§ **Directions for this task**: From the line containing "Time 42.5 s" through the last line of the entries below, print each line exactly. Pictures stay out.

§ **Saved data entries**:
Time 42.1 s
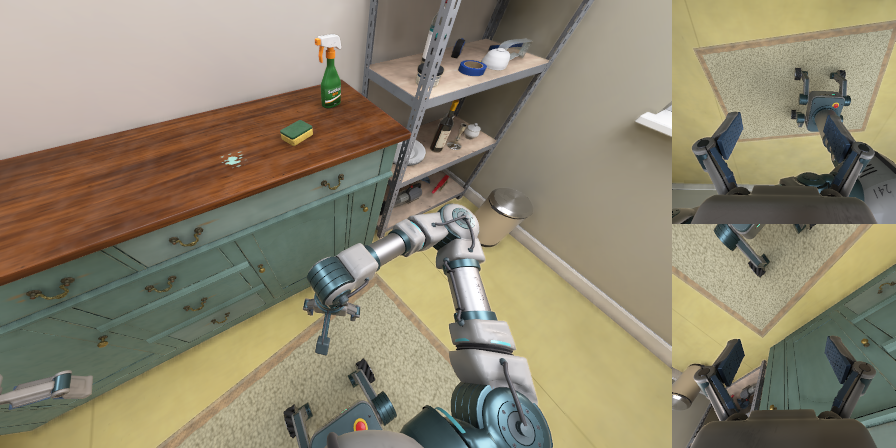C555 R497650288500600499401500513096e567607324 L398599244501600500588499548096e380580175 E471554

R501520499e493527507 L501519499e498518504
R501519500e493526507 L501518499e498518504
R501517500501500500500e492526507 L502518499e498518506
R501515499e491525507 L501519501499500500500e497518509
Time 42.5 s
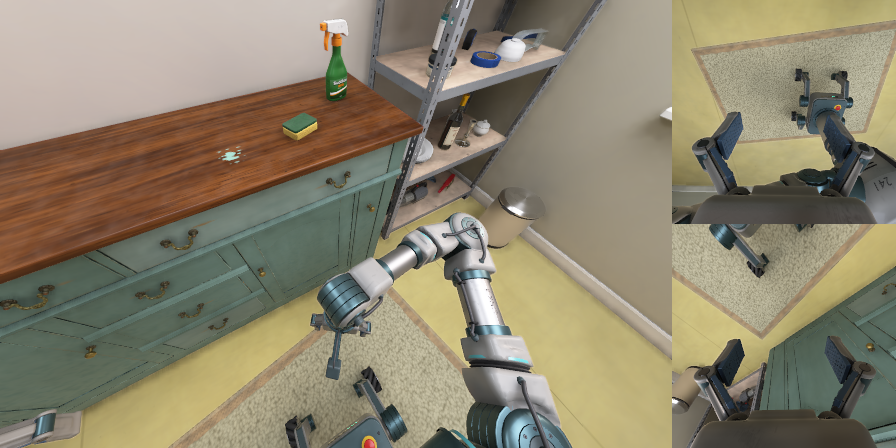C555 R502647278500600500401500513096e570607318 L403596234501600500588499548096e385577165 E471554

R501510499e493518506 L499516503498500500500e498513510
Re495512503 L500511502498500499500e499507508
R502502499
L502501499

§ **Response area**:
Time 42.5 s
C555 R502647278500600500401500513096e570607318 L403596234501600500588499548096e385577165 E471554

R501510499e493518506 L499516503498500500500e498513510
Re495512503 L500511502498500499500e499507508
R502502499
L502501499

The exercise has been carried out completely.